I wouldn't want to discuss these things because it's self-evident that being a lawyer gives one a sense of self-actualized vivacity and power that makes Robocop look like a freckled, scrawny armed hall monitor.  Imagine drinking wine for fun and not as a coping mechanism!  Lawyering is like that.

But what happens when they finally program the sophisticated SuperLawyerBot to fully evaluate cases and controversies before they even begin?  To evaluate just compensation?  Proof beyond a reasonable doubt?

That's as dumb as talking about smartphones in the 70s, you futurist.  Put down Brave New World and Player Piano and come back to reality.  For now, there's lots of interesting lawyer work.  Tons.

Ask around.  Ask LegalZoom's top lawyer.  He agrees that too many lawyers are just being inefficient right now focusing on un-lawyer things.
...[H]e estimated that 70% to 80% of every hour billed by lawyers “probably doesn’t require a law license.” Finding new clients, wining and dining them and fretting over billing, he said, can be done by someone else. “That is not what lawyers should be spending their time doing.”
No kidding.  Stop billing your clients for these things, you inefficient private practitioners! Do some of that interesting work instead!

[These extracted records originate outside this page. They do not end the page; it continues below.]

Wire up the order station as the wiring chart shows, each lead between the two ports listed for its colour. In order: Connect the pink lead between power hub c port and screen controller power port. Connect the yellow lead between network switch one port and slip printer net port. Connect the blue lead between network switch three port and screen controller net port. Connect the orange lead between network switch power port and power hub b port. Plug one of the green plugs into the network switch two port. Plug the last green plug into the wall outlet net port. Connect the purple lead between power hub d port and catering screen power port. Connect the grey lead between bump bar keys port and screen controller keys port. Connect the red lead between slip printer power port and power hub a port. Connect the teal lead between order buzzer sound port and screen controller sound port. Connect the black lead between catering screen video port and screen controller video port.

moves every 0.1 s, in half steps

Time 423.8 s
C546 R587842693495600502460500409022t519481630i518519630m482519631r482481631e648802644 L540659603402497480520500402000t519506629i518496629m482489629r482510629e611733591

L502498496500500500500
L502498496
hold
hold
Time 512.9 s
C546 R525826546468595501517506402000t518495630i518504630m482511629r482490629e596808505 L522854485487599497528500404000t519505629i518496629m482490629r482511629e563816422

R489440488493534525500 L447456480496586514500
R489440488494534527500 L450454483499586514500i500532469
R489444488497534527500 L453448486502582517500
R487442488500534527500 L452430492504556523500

And once we get this technology to free up lawyers for that interesting work, WE MIGHT EVEN NEED MORE LAW SCHOOLS!
LegalZoom's Rampenthal said technology may well shrink the job market in the short term, but if costs go down, public demand for legal services will eventually rise. In the long term, he said, demand for lawyers could rebound and more law schools may open.
Hail the future!

Dean Perlman agrees that this technological disruption has more or less created a buying opportunity for the economically shrewd prospective student:
It’s actually “a great time” to go into the legal profession, he said. “From my perspective, it is an especially exciting time to be part of the legal industry, because I think it is changing more significantly and more rapidly than at any time in anyone’s memory.”
I remember a decade ago discussing Amazon with some MBA homies.  A few of them - wild masturbatory loners, really - predicted it would be the eventual end of retail.  "NO!" I said, "it's actually an especially exciting time to be a part of the retail industry, because I think it is changing more significantly and rapidly than at any time in anyone's memory."

I've been buying up Sears and Penney's stock for years.  They're not dying companies, just significantly changing ones.  It's an exciting time to be investing, if you completely disregard the rational conclusions that result from reviewing every fragment of  objective evidence.

Happy 4th of July, readers.  As you watch fireworks beautifully explode like the career dreams of a generation, please remember to make your monthly student loan debt payments.  Some of us have mistresses with expensive habits.